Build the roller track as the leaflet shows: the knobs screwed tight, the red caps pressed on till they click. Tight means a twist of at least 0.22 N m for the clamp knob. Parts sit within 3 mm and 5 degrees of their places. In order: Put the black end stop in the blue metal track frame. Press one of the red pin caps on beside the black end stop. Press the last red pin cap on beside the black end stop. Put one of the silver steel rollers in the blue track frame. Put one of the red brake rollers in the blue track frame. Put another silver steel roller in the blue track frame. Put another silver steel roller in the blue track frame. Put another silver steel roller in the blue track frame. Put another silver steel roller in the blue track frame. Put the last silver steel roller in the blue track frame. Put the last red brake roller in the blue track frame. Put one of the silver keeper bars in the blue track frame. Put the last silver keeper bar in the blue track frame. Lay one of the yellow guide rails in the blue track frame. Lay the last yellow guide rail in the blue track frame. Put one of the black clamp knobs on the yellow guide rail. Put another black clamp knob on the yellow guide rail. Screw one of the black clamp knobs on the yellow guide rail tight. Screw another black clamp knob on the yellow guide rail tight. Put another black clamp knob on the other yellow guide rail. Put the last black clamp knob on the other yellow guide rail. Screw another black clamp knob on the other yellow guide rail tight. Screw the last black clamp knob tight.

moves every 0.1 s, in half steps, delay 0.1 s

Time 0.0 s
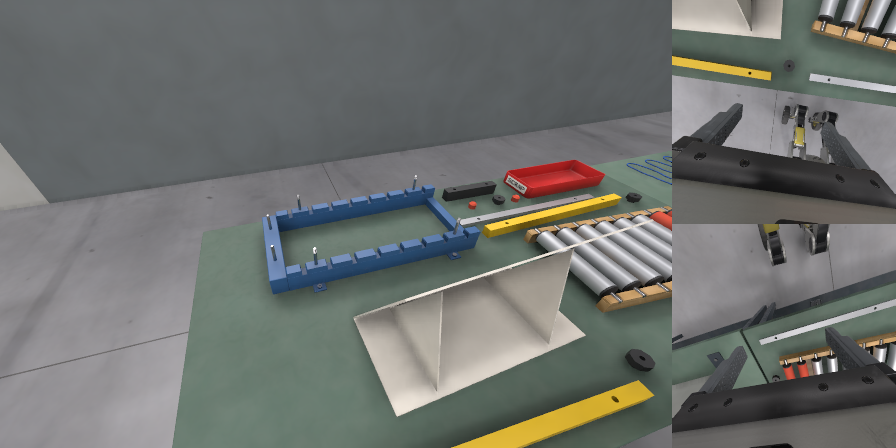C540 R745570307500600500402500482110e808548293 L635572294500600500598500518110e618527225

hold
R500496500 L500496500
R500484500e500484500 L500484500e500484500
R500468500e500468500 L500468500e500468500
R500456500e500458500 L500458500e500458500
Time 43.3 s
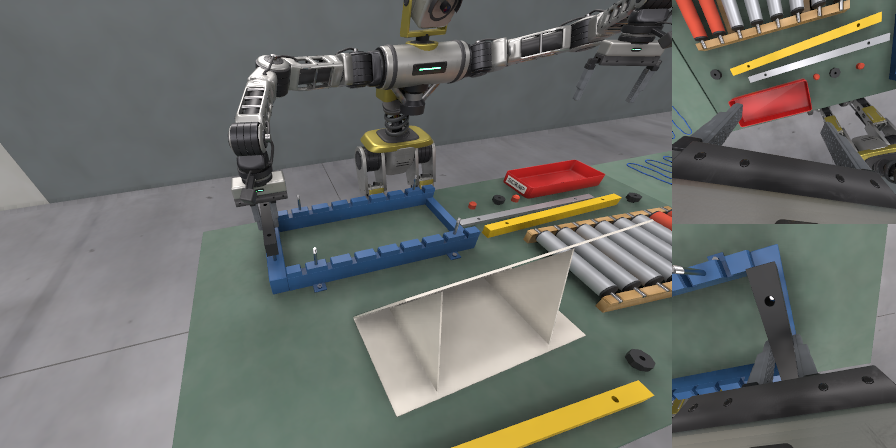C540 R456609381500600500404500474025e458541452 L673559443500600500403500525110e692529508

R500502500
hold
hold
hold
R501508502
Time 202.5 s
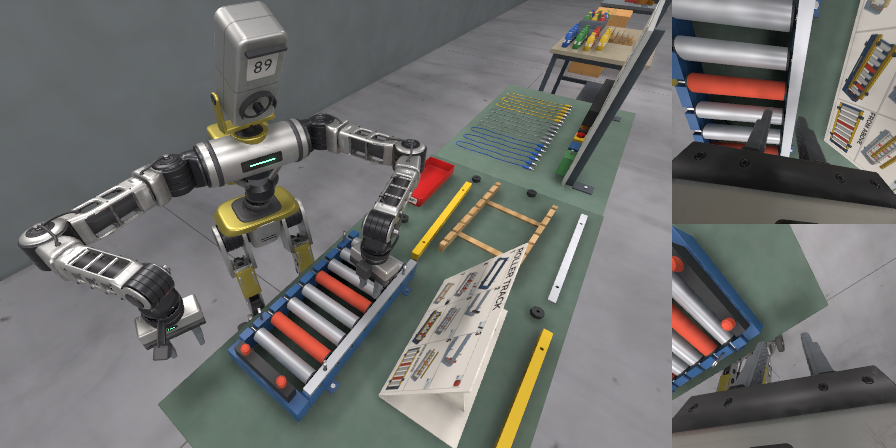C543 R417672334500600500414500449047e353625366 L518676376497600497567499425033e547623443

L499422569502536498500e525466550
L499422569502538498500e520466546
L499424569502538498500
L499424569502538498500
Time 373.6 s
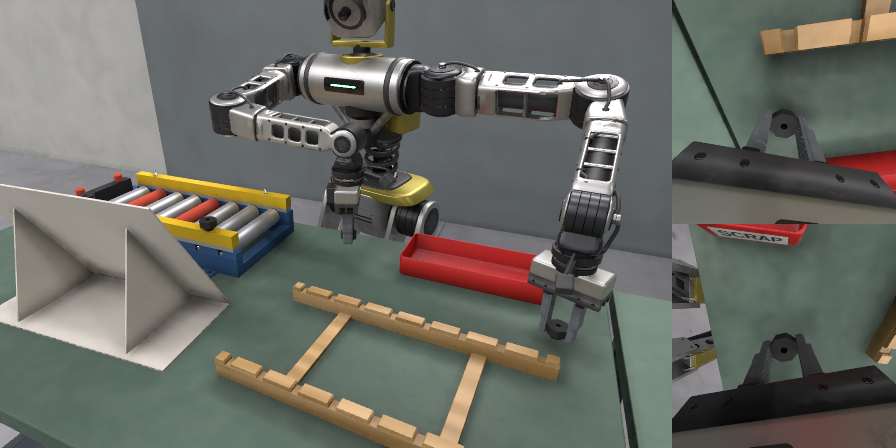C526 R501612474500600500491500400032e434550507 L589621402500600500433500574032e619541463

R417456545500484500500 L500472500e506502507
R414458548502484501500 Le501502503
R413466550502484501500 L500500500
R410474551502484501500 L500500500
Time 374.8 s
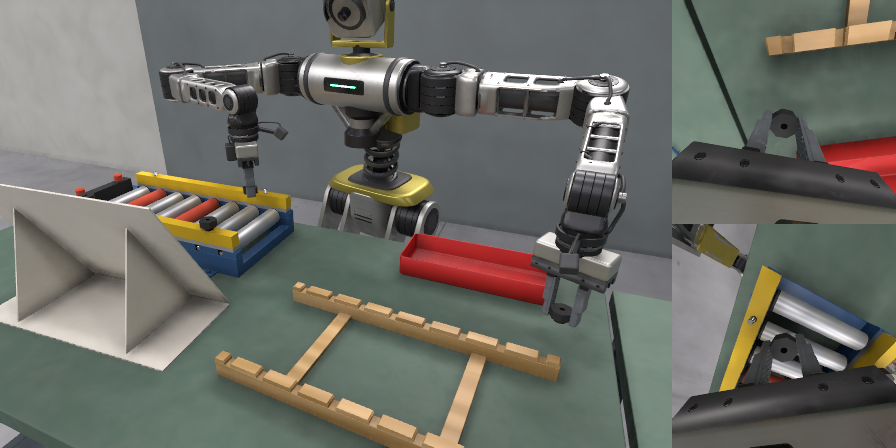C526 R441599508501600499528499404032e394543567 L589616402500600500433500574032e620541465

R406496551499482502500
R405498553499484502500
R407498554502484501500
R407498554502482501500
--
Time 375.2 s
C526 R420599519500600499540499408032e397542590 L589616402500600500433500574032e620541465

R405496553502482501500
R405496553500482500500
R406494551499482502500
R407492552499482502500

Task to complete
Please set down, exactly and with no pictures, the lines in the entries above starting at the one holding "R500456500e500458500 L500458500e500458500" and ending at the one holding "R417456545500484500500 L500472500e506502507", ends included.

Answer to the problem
R500456500e500458500 L500458500e500458500
Time 43.3 s
C540 R456609381500600500404500474025e458541452 L673559443500600500403500525110e692529508

R500502500
hold
hold
hold
R501508502
Time 202.5 s
C543 R417672334500600500414500449047e353625366 L518676376497600497567499425033e547623443

L499422569502536498500e525466550
L499422569502538498500e520466546
L499424569502538498500
L499424569502538498500
Time 373.6 s
C526 R501612474500600500491500400032e434550507 L589621402500600500433500574032e619541463

R417456545500484500500 L500472500e506502507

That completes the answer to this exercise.